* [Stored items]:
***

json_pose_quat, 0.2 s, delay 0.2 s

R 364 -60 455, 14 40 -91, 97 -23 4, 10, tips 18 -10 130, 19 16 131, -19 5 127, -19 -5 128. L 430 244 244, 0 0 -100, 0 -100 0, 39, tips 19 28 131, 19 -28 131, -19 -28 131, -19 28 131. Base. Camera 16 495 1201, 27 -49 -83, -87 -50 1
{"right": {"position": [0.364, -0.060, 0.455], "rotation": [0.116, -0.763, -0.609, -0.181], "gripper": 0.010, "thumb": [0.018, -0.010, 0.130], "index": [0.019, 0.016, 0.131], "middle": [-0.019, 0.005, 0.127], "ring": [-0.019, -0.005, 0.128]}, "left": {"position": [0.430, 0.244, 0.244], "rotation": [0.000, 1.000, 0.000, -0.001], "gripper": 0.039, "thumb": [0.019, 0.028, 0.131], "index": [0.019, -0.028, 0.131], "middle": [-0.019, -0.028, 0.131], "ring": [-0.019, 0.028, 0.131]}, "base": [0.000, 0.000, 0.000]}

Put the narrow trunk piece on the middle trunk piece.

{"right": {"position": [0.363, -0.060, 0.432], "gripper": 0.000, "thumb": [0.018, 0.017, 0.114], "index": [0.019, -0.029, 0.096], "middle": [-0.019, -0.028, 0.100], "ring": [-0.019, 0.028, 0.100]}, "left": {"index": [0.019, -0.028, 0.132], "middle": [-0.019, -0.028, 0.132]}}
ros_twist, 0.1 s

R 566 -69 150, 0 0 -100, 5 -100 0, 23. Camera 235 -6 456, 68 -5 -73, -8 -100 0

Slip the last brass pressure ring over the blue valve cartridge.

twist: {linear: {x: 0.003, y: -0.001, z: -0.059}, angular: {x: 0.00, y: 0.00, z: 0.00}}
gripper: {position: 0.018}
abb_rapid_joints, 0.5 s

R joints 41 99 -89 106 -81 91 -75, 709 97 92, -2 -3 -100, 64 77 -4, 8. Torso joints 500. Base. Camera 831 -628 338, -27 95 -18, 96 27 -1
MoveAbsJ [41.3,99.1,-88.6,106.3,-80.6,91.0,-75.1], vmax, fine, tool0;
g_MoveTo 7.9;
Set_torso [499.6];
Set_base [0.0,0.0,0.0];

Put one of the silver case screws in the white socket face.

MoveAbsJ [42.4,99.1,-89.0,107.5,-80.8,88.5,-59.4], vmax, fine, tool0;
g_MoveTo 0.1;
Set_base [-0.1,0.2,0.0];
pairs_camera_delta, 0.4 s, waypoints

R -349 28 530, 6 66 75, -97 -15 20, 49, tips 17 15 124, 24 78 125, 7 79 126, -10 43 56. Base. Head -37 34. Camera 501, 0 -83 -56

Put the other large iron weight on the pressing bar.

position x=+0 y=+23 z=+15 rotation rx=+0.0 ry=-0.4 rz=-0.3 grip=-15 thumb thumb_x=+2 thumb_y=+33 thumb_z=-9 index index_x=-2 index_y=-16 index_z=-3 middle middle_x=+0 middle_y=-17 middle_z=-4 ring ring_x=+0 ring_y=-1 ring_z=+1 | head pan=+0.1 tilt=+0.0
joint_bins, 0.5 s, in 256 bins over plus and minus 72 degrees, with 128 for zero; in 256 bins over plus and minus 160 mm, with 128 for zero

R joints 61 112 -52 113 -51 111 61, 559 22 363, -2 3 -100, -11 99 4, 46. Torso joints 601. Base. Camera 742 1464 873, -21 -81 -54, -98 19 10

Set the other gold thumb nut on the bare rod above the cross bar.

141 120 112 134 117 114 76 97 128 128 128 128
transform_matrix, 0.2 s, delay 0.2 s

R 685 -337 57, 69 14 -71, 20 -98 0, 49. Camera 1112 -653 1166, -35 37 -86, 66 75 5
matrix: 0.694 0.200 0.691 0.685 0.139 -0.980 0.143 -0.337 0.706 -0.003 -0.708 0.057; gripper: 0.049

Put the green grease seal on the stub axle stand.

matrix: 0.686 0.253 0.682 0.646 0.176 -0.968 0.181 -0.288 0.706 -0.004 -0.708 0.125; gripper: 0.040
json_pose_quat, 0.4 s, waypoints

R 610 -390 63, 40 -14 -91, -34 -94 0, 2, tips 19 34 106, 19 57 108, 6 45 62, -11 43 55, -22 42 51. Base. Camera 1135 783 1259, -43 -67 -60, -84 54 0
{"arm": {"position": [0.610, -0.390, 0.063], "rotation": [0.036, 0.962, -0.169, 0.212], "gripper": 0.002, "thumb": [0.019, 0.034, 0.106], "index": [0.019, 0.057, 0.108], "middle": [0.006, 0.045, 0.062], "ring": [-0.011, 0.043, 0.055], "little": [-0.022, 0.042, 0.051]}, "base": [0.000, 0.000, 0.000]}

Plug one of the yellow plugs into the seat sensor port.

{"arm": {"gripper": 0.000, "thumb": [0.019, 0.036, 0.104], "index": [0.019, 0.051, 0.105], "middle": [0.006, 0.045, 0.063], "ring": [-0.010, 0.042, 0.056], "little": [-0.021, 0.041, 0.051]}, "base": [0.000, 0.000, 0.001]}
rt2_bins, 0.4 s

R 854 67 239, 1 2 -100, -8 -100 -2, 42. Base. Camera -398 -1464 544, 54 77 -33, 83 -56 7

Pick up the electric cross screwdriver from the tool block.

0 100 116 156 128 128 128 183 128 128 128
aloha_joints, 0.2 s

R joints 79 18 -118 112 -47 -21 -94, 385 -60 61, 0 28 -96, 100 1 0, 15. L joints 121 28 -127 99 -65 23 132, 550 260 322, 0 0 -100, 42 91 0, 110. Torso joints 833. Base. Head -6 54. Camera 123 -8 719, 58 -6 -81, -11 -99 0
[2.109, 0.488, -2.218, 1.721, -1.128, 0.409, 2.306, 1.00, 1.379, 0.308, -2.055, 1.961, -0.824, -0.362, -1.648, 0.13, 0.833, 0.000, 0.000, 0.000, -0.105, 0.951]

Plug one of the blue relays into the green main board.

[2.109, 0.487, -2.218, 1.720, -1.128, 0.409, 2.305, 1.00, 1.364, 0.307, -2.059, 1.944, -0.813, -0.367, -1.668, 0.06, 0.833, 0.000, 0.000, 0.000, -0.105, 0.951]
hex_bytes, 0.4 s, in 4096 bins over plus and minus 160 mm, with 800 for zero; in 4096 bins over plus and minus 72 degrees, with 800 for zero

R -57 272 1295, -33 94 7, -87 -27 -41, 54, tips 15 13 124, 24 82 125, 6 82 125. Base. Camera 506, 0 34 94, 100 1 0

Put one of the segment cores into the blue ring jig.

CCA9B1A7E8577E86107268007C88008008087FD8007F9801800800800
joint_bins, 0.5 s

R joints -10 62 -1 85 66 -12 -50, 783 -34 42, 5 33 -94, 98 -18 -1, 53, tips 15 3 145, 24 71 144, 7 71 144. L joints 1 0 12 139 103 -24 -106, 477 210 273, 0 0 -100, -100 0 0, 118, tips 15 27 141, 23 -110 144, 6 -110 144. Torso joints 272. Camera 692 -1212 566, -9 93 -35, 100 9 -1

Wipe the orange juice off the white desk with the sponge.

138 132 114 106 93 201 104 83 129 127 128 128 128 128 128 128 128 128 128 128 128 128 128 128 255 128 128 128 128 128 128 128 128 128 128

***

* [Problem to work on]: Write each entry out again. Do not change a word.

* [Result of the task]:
json_pose_quat, 0.2 s, delay 0.2 s

R 364 -60 455, 14 40 -91, 97 -23 4, 10, tips 18 -10 130, 19 16 131, -19 5 127, -19 -5 128. L 430 244 244, 0 0 -100, 0 -100 0, 39, tips 19 28 131, 19 -28 131, -19 -28 131, -19 28 131. Base. Camera 16 495 1201, 27 -49 -83, -87 -50 1
{"right": {"position": [0.364, -0.060, 0.455], "rotation": [0.116, -0.763, -0.609, -0.181], "gripper": 0.010, "thumb": [0.018, -0.010, 0.130], "index": [0.019, 0.016, 0.131], "middle": [-0.019, 0.005, 0.127], "ring": [-0.019, -0.005, 0.128]}, "left": {"position": [0.430, 0.244, 0.244], "rotation": [0.000, 1.000, 0.000, -0.001], "gripper": 0.039, "thumb": [0.019, 0.028, 0.131], "index": [0.019, -0.028, 0.131], "middle": [-0.019, -0.028, 0.131], "ring": [-0.019, 0.028, 0.131]}, "base": [0.000, 0.000, 0.000]}

Put the narrow trunk piece on the middle trunk piece.

{"right": {"position": [0.363, -0.060, 0.432], "gripper": 0.000, "thumb": [0.018, 0.017, 0.114], "index": [0.019, -0.029, 0.096], "middle": [-0.019, -0.028, 0.100], "ring": [-0.019, 0.028, 0.100]}, "left": {"index": [0.019, -0.028, 0.132], "middle": [-0.019, -0.028, 0.132]}}
ros_twist, 0.1 s

R 566 -69 150, 0 0 -100, 5 -100 0, 23. Camera 235 -6 456, 68 -5 -73, -8 -100 0

Slip the last brass pressure ring over the blue valve cartridge.

twist: {linear: {x: 0.003, y: -0.001, z: -0.059}, angular: {x: 0.00, y: 0.00, z: 0.00}}
gripper: {position: 0.018}
abb_rapid_joints, 0.5 s

R joints 41 99 -89 106 -81 91 -75, 709 97 92, -2 -3 -100, 64 77 -4, 8. Torso joints 500. Base. Camera 831 -628 338, -27 95 -18, 96 27 -1
MoveAbsJ [41.3,99.1,-88.6,106.3,-80.6,91.0,-75.1], vmax, fine, tool0;
g_MoveTo 7.9;
Set_torso [499.6];
Set_base [0.0,0.0,0.0];

Put one of the silver case screws in the white socket face.

MoveAbsJ [42.4,99.1,-89.0,107.5,-80.8,88.5,-59.4], vmax, fine, tool0;
g_MoveTo 0.1;
Set_base [-0.1,0.2,0.0];
pairs_camera_delta, 0.4 s, waypoints

R -349 28 530, 6 66 75, -97 -15 20, 49, tips 17 15 124, 24 78 125, 7 79 126, -10 43 56. Base. Head -37 34. Camera 501, 0 -83 -56

Put the other large iron weight on the pressing bar.

position x=+0 y=+23 z=+15 rotation rx=+0.0 ry=-0.4 rz=-0.3 grip=-15 thumb thumb_x=+2 thumb_y=+33 thumb_z=-9 index index_x=-2 index_y=-16 index_z=-3 middle middle_x=+0 middle_y=-17 middle_z=-4 ring ring_x=+0 ring_y=-1 ring_z=+1 | head pan=+0.1 tilt=+0.0
joint_bins, 0.5 s, in 256 bins over plus and minus 72 degrees, with 128 for zero; in 256 bins over plus and minus 160 mm, with 128 for zero

R joints 61 112 -52 113 -51 111 61, 559 22 363, -2 3 -100, -11 99 4, 46. Torso joints 601. Base. Camera 742 1464 873, -21 -81 -54, -98 19 10

Set the other gold thumb nut on the bare rod above the cross bar.

141 120 112 134 117 114 76 97 128 128 128 128
transform_matrix, 0.2 s, delay 0.2 s

R 685 -337 57, 69 14 -71, 20 -98 0, 49. Camera 1112 -653 1166, -35 37 -86, 66 75 5
matrix: 0.694 0.200 0.691 0.685 0.139 -0.980 0.143 -0.337 0.706 -0.003 -0.708 0.057; gripper: 0.049

Put the green grease seal on the stub axle stand.

matrix: 0.686 0.253 0.682 0.646 0.176 -0.968 0.181 -0.288 0.706 -0.004 -0.708 0.125; gripper: 0.040
json_pose_quat, 0.4 s, waypoints

R 610 -390 63, 40 -14 -91, -34 -94 0, 2, tips 19 34 106, 19 57 108, 6 45 62, -11 43 55, -22 42 51. Base. Camera 1135 783 1259, -43 -67 -60, -84 54 0
{"arm": {"position": [0.610, -0.390, 0.063], "rotation": [0.036, 0.962, -0.169, 0.212], "gripper": 0.002, "thumb": [0.019, 0.034, 0.106], "index": [0.019, 0.057, 0.108], "middle": [0.006, 0.045, 0.062], "ring": [-0.011, 0.043, 0.055], "little": [-0.022, 0.042, 0.051]}, "base": [0.000, 0.000, 0.000]}

Plug one of the yellow plugs into the seat sensor port.

{"arm": {"gripper": 0.000, "thumb": [0.019, 0.036, 0.104], "index": [0.019, 0.051, 0.105], "middle": [0.006, 0.045, 0.063], "ring": [-0.010, 0.042, 0.056], "little": [-0.021, 0.041, 0.051]}, "base": [0.000, 0.000, 0.001]}
rt2_bins, 0.4 s

R 854 67 239, 1 2 -100, -8 -100 -2, 42. Base. Camera -398 -1464 544, 54 77 -33, 83 -56 7

Pick up the electric cross screwdriver from the tool block.

0 100 116 156 128 128 128 183 128 128 128
aloha_joints, 0.2 s

R joints 79 18 -118 112 -47 -21 -94, 385 -60 61, 0 28 -96, 100 1 0, 15. L joints 121 28 -127 99 -65 23 132, 550 260 322, 0 0 -100, 42 91 0, 110. Torso joints 833. Base. Head -6 54. Camera 123 -8 719, 58 -6 -81, -11 -99 0
[2.109, 0.488, -2.218, 1.721, -1.128, 0.409, 2.306, 1.00, 1.379, 0.308, -2.055, 1.961, -0.824, -0.362, -1.648, 0.13, 0.833, 0.000, 0.000, 0.000, -0.105, 0.951]

Plug one of the blue relays into the green main board.

[2.109, 0.487, -2.218, 1.720, -1.128, 0.409, 2.305, 1.00, 1.364, 0.307, -2.059, 1.944, -0.813, -0.367, -1.668, 0.06, 0.833, 0.000, 0.000, 0.000, -0.105, 0.951]
hex_bytes, 0.4 s, in 4096 bins over plus and minus 160 mm, with 800 for zero; in 4096 bins over plus and minus 72 degrees, with 800 for zero

R -57 272 1295, -33 94 7, -87 -27 -41, 54, tips 15 13 124, 24 82 125, 6 82 125. Base. Camera 506, 0 34 94, 100 1 0

Put one of the segment cores into the blue ring jig.

CCA9B1A7E8577E86107268007C88008008087FD8007F9801800800800
joint_bins, 0.5 s

R joints -10 62 -1 85 66 -12 -50, 783 -34 42, 5 33 -94, 98 -18 -1, 53, tips 15 3 145, 24 71 144, 7 71 144. L joints 1 0 12 139 103 -24 -106, 477 210 273, 0 0 -100, -100 0 0, 118, tips 15 27 141, 23 -110 144, 6 -110 144. Torso joints 272. Camera 692 -1212 566, -9 93 -35, 100 9 -1

Wipe the orange juice off the white desk with the sponge.

138 132 114 106 93 201 104 83 129 127 128 128 128 128 128 128 128 128 128 128 128 128 128 128 255 128 128 128 128 128 128 128 128 128 128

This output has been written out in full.